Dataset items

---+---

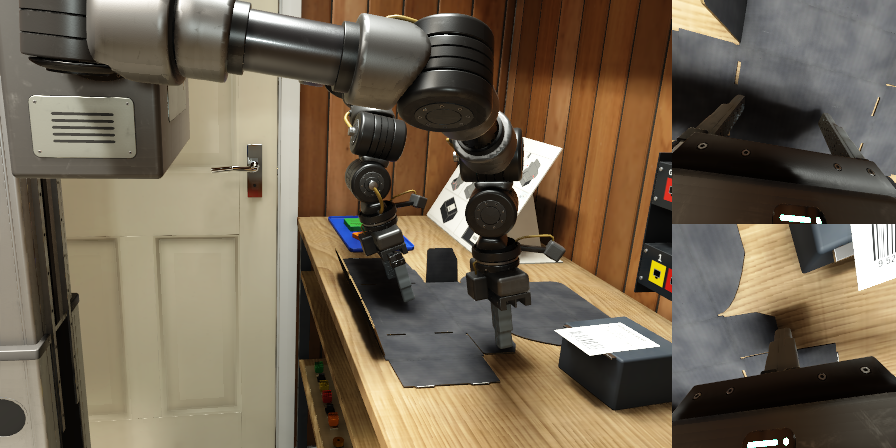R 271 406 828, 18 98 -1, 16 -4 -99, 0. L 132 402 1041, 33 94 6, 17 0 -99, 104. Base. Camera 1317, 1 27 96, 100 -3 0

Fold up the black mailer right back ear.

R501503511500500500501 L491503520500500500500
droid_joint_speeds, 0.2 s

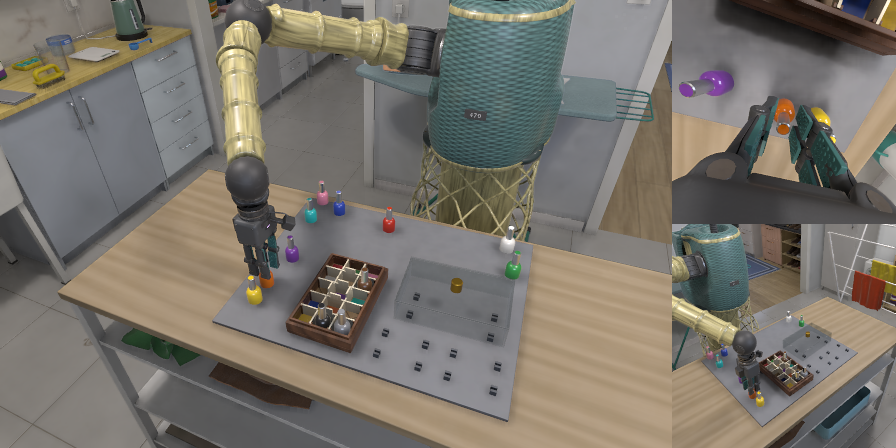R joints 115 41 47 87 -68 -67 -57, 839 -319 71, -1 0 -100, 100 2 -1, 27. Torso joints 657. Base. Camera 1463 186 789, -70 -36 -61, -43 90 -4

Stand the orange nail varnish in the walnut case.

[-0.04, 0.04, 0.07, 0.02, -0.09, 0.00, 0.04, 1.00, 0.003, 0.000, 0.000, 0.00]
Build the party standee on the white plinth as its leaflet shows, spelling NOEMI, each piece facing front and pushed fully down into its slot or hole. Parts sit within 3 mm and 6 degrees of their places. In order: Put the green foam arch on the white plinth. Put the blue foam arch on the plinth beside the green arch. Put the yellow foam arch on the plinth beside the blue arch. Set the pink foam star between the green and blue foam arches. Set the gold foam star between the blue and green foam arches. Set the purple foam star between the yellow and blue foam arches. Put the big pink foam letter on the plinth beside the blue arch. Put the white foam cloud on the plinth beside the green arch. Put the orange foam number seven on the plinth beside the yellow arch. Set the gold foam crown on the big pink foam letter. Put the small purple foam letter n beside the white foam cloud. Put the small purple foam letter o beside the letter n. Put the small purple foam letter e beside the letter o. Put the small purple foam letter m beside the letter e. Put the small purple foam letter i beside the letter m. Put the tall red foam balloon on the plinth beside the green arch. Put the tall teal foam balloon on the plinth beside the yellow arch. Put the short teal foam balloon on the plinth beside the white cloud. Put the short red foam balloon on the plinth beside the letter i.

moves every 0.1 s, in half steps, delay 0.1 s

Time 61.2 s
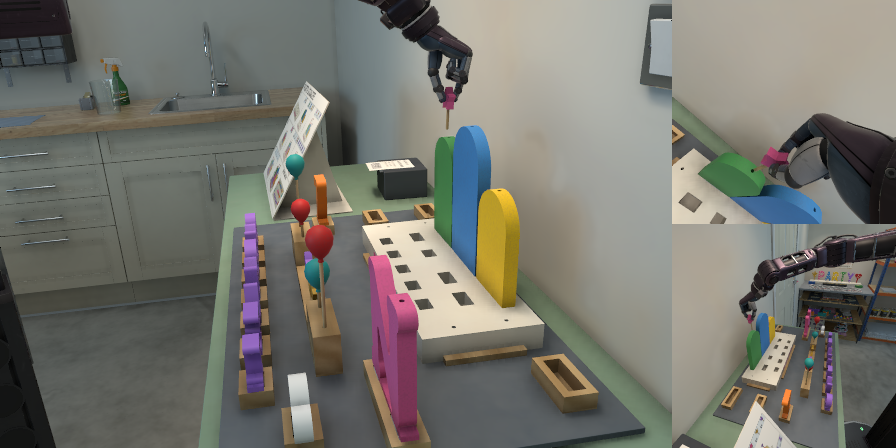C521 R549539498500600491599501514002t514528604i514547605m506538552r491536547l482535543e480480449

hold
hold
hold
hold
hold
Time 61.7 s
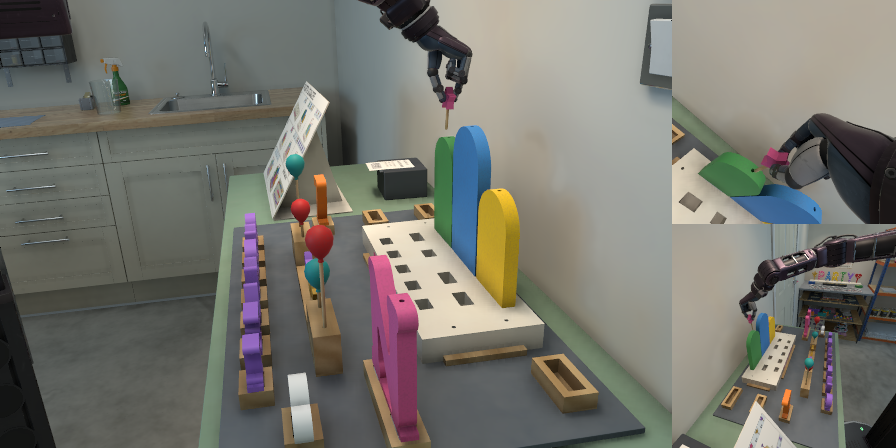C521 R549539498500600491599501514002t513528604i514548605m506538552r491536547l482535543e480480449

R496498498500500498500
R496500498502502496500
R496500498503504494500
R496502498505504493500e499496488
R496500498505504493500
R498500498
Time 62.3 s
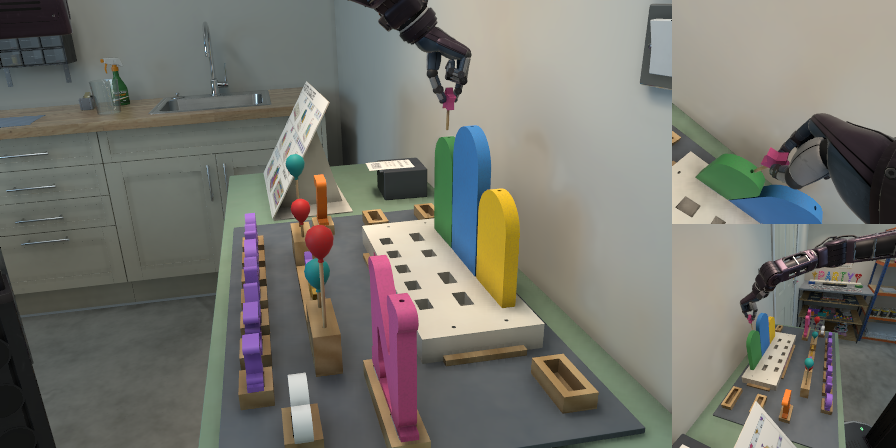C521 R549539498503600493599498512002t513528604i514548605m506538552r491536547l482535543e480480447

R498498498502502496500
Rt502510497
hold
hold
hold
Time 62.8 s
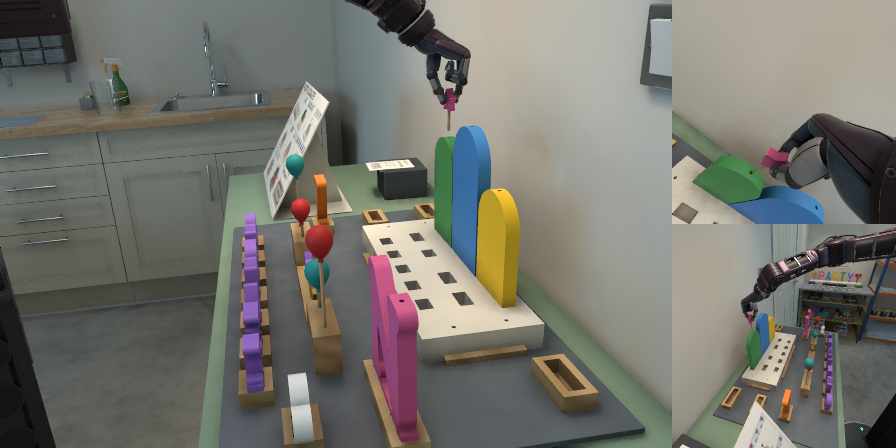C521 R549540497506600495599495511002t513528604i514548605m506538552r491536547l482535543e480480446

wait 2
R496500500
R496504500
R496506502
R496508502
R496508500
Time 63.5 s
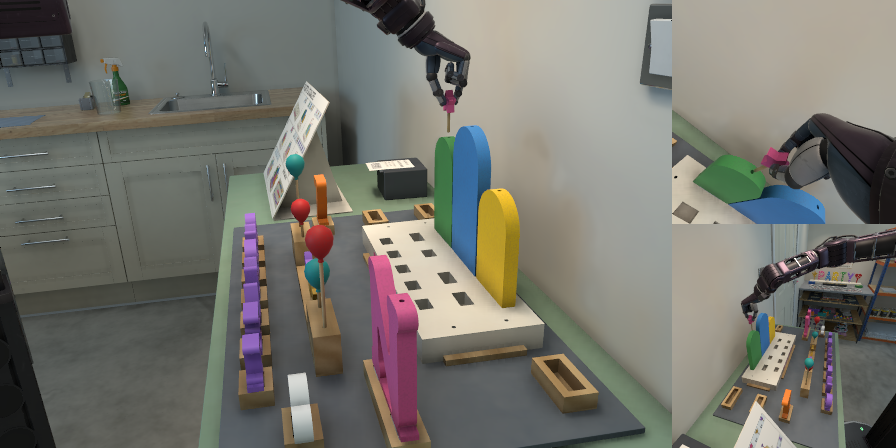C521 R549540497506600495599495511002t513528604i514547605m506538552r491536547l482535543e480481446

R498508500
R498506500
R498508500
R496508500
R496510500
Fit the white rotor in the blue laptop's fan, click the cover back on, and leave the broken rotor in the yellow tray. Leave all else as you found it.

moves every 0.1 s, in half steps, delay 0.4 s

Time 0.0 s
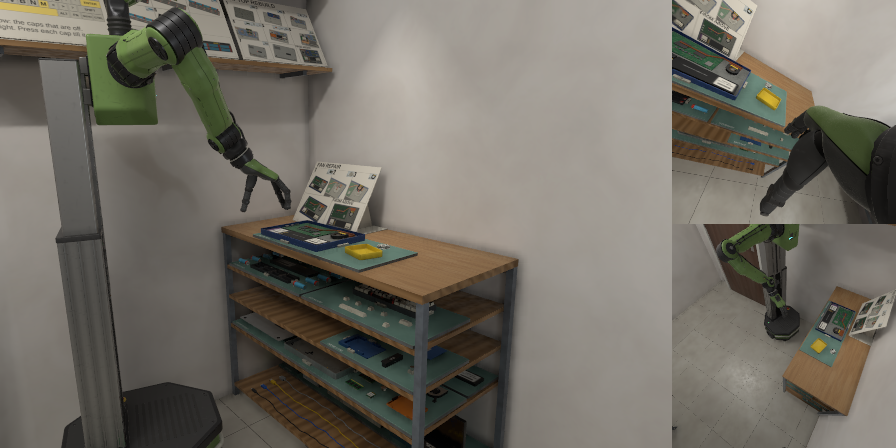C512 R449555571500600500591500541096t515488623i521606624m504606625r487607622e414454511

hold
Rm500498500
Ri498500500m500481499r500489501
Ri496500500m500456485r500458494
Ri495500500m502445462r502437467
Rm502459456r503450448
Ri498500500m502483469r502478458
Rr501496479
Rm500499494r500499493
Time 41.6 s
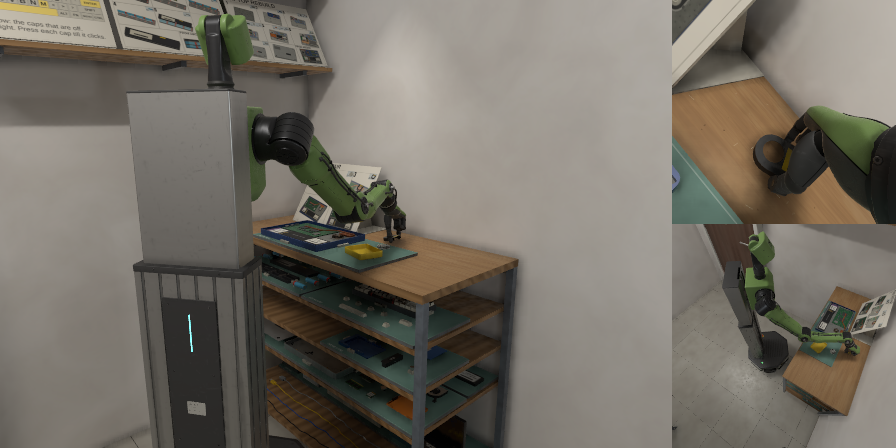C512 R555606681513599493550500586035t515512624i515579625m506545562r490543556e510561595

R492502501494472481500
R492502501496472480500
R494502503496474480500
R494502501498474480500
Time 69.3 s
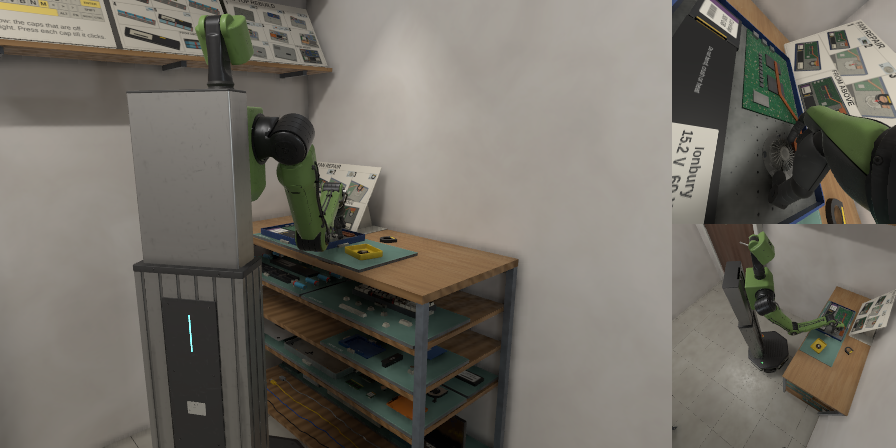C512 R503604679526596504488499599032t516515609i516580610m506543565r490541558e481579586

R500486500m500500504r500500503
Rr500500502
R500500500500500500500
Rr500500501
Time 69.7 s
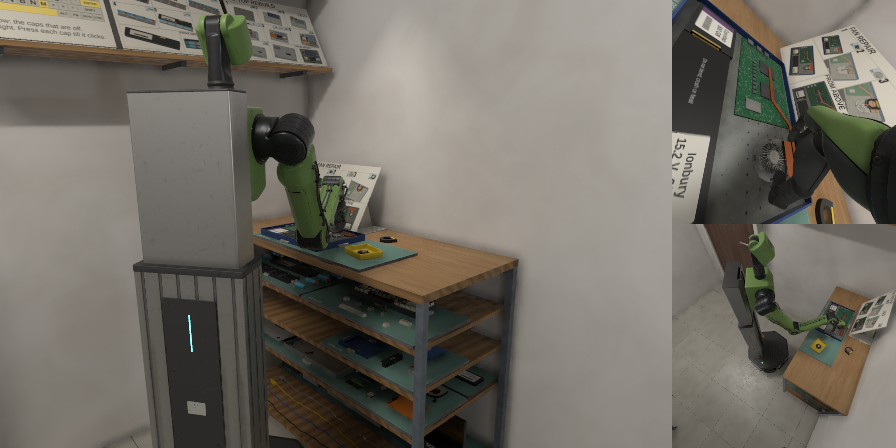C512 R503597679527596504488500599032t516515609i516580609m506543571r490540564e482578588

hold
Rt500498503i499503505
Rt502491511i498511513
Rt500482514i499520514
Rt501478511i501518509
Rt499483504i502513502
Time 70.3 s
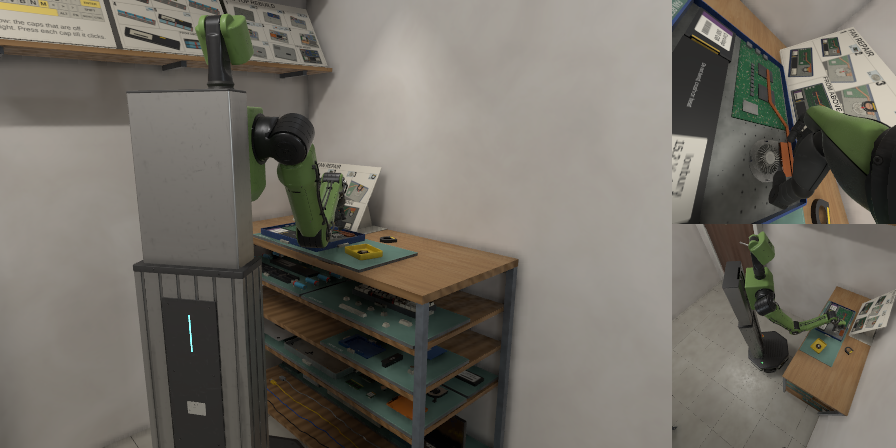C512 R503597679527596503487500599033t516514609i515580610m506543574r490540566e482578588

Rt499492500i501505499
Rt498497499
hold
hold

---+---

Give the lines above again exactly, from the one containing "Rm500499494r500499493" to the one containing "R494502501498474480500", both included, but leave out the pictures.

Rm500499494r500499493
Time 41.6 s
C512 R555606681513599493550500586035t515512624i515579625m506545562r490543556e510561595

R492502501494472481500
R492502501496472480500
R494502503496474480500
R494502501498474480500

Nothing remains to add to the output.